I think I asked a while back, but is marking an object as scanout at
creation time even reasonable?  I think there are a lot of real-world
setups where a render/media client allocates a buffer, generates content
into it, and then hands it over to a compositor for display.  Even the
compositor itself may not necessarily know up front whether it will make
sense to flip that buffer directly onto a display plane for scanout, or
whether to use it as a source texture when compositing surfaces into a
different scanout buffer.  It seems like to be safe, any kind of render
target on the client side is going to have to get marked as SCANOUT,
even though chances are it will never actually get used that way in the
end.  Pretty much only internal, non-shared objects would be able to
skip the SCANOUT flag.

> +	/**
> +	 * @flags: Flags, currently a mask of memory instances of where BO can
> +	 * be placed
> +	 */
> +	__u32 flags;
> +
> +	/**
> +	 * @vm_id: Attached VM, if any
> +	 *
> +	 * If a VM is specified, this BO must:
> +	 *
> +	 *  1. Only ever be bound to that VM.
> +	 *
> +	 *  2. Cannot be exported as a PRIME fd.
> +	 */
> +	__u32 vm_id;
> +
> +	/**
> +	 * @handle: Returned handle for the object.
> +	 *
> +	 * Object handles are nonzero.
> +	 */
> +	__u32 handle;
> +
> +	/** @pad: MBZ */
> +	__u32 pad;
> +
> +	/** @reserved: Reserved */
> +	__u64 reserved[2];
> +};
> +
> +struct drm_xe_gem_mmap_offset {
> +	/** @extensions: Pointer to the first extension struct, if any */
> +	__u64 extensions;
> +
> +	/** @handle: Handle for the object being mapped. */
> +	__u32 handle;
> +
> +	/** @flags: Must be zero */
> +	__u32 flags;
> +
> +	/** @offset: The fake offset to use for subsequent mmap call */
> +	__u64 offset;
> +
> +	/** @reserved: Reserved */
> +	__u64 reserved[2];
> +};
> +
> +/**
> + * struct drm_xe_vm_bind_op_error_capture - format of VM bind op error capture
> + */
> +struct drm_xe_vm_bind_op_error_capture {
> +	/** @error: errno that occured */
> +	__s32 error;
> +
> +	/** @op: operation that encounter an error */
> +	__u32 op;
> +
> +	/** @addr: address of bind op */
> +	__u64 addr;
> +
> +	/** @size: size of bind */
> +	__u64 size;
> +};
> +
> +/** struct drm_xe_ext_vm_set_property - VM set property extension */
> +struct drm_xe_ext_vm_set_property {
> +	/** @base: base user extension */
> +	struct xe_user_extension base;
> +
> +#define XE_VM_PROPERTY_BIND_OP_ERROR_CAPTURE_ADDRESS		0
> +	/** @property: property to set */
> +	__u32 property;
> +
> +	/** @pad: MBZ */
> +	__u32 pad;
> +
> +	/** @value: property value */
> +	__u64 value;
> +
> +	/** @reserved: Reserved */
> +	__u64 reserved[2];
> +};
> +
> +struct drm_xe_vm_create {
> +#define XE_VM_EXTENSION_SET_PROPERTY	0
> +	/** @extensions: Pointer to the first extension struct, if any */
> +	__u64 extensions;
> +
> +#define DRM_XE_VM_CREATE_SCRATCH_PAGE	(0x1 << 0)
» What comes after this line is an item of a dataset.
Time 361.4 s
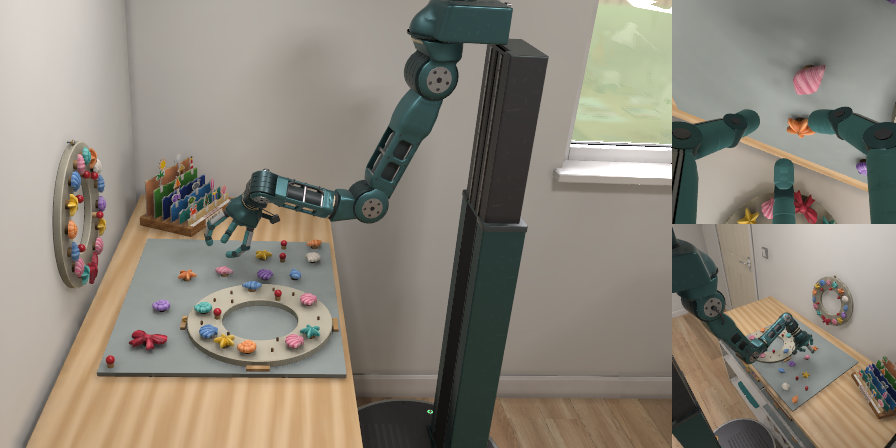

> +#define DRM_XE_VM_CREATE_COMPUTE_MODE	(0x1 << 1)
> +#define DRM_XE_VM_CREATE_ASYNC_BIND_OPS	(0x1 << 2)
> +#define DRM_XE_VM_CREATE_FAULT_MODE	(0x1 << 3)
> +	/** @flags: Flags */
> +	__u32 flags;
> +
> +	/** @vm_id: Returned VM ID */
> +	__u32 vm_id;
> +
> +	/** @reserved: Reserved */
> +	__u64 reserved[2];
> +};
> +
> +struct drm_xe_vm_destroy {
> +	/** @vm_id: VM ID */
> +	__u32 vm_id;
> +
> +	/** @pad: MBZ */
> +	__u32 pad;
> +
> +	/** @reserved: Reserved */
> +	__u64 reserved[2];
> +};
> +
> +struct drm_xe_vm_bind_op {
> +	/**
> +	 * @obj: GEM object to operate on, MBZ for MAP_USERPTR, MBZ for UNMAP
> +	 */
> +	__u32 obj;
> +
> +	/** @pad: MBZ */
> +	__u32 pad;
> +
> +	union {
> +		/**
> +		 * @obj_offset: Offset into the object, MBZ for CLEAR_RANGE,
> +		 * ignored for unbind
> +		 */
> +		__u64 obj_offset;
> +
> +		/** @userptr: user pointer to bind on */
> +		__u64 userptr;
> +	};
> +
> +	/**
> +	 * @range: Number of bytes from the object to bind to addr, MBZ for UNMAP_ALL
> +	 */
> +	__u64 range;
> +
> +	/** @addr: Address to operate on, MBZ for UNMAP_ALL */
> +	__u64 addr;
> +
> +	/**
> +	 * @tile_mask: Mask for which tiles to create binds for, 0 == All tiles,
> +	 * only applies to creating new VMAs
> +	 */
> +	__u64 tile_mask;
> +
> +#define XE_VM_BIND_OP_MAP		0x0
> +#define XE_VM_BIND_OP_UNMAP		0x1
> +#define XE_VM_BIND_OP_MAP_USERPTR	0x2
> +#define XE_VM_BIND_OP_RESTART		0x3
> +#define XE_VM_BIND_OP_UNMAP_ALL		0x4
> +#define XE_VM_BIND_OP_PREFETCH		0x5
> +
> +#define XE_VM_BIND_FLAG_READONLY	(0x1 << 16)
> +	/*
> +	 * A bind ops completions are always async, hence the support for out
> +	 * sync. This flag indicates the allocation of the memory for new page
> +	 * tables and the job to program the pages tables is asynchronous
> +	 * relative to the IOCTL. That part of a bind operation can fail under
> +	 * memory pressure, the job in practice can't fail unless the system is
> +	 * totally shot.
> +	 *
> +	 * If this flag is clear and the IOCTL doesn't return an error, in
> +	 * practice the bind op is good and will complete.
> +	 *
> +	 * If this flag is set and doesn't return an error, the bind op can
> +	 * still fail and recovery is needed. If configured, the bind op that
> +	 * caused the error will be captured in drm_xe_vm_bind_op_error_capture.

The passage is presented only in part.